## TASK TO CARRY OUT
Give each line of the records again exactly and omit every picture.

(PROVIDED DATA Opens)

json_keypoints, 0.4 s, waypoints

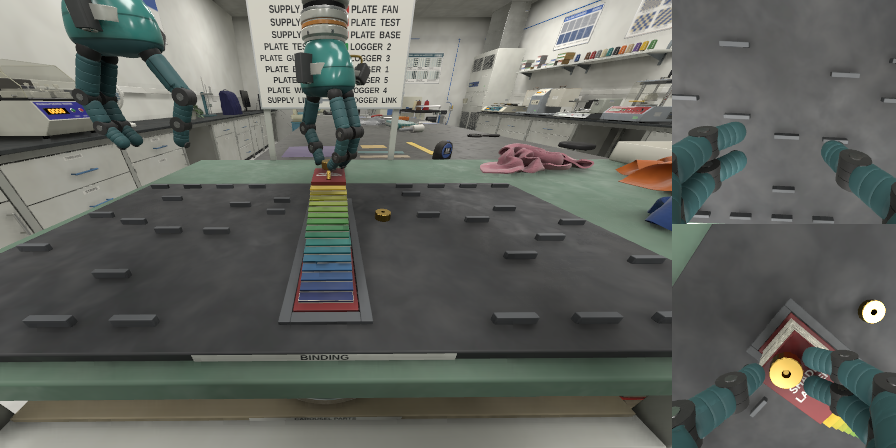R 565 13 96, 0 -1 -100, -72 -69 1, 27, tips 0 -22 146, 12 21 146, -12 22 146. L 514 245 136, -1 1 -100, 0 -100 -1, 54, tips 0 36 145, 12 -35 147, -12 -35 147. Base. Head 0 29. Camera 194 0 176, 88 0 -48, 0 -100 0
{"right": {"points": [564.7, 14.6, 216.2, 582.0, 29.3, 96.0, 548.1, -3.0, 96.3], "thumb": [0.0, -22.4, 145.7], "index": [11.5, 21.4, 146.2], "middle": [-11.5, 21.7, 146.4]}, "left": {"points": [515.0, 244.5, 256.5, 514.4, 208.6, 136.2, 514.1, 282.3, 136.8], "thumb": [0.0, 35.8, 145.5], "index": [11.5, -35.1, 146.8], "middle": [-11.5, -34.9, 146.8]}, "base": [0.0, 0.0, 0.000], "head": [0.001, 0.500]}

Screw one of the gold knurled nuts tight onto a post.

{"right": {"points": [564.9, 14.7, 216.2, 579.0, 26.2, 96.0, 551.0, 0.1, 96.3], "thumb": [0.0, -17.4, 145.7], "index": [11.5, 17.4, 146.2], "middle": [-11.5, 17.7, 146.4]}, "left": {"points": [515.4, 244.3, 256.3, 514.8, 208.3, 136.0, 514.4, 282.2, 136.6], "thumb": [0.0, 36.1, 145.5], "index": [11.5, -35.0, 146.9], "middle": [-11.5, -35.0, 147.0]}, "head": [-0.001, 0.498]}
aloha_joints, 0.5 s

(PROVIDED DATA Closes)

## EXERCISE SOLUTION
json_keypoints, 0.4 s, waypoints

R 565 13 96, 0 -1 -100, -72 -69 1, 27, tips 0 -22 146, 12 21 146, -12 22 146. L 514 245 136, -1 1 -100, 0 -100 -1, 54, tips 0 36 145, 12 -35 147, -12 -35 147. Base. Head 0 29. Camera 194 0 176, 88 0 -48, 0 -100 0
{"right": {"points": [564.7, 14.6, 216.2, 582.0, 29.3, 96.0, 548.1, -3.0, 96.3], "thumb": [0.0, -22.4, 145.7], "index": [11.5, 21.4, 146.2], "middle": [-11.5, 21.7, 146.4]}, "left": {"points": [515.0, 244.5, 256.5, 514.4, 208.6, 136.2, 514.1, 282.3, 136.8], "thumb": [0.0, 35.8, 145.5], "index": [11.5, -35.1, 146.8], "middle": [-11.5, -34.9, 146.8]}, "base": [0.0, 0.0, 0.000], "head": [0.001, 0.500]}

Screw one of the gold knurled nuts tight onto a post.

{"right": {"points": [564.9, 14.7, 216.2, 579.0, 26.2, 96.0, 551.0, 0.1, 96.3], "thumb": [0.0, -17.4, 145.7], "index": [11.5, 17.4, 146.2], "middle": [-11.5, 17.7, 146.4]}, "left": {"points": [515.4, 244.3, 256.3, 514.8, 208.3, 136.0, 514.4, 282.2, 136.6], "thumb": [0.0, 36.1, 145.5], "index": [11.5, -35.0, 146.9], "middle": [-11.5, -35.0, 147.0]}, "head": [-0.001, 0.498]}
aloha_joints, 0.5 s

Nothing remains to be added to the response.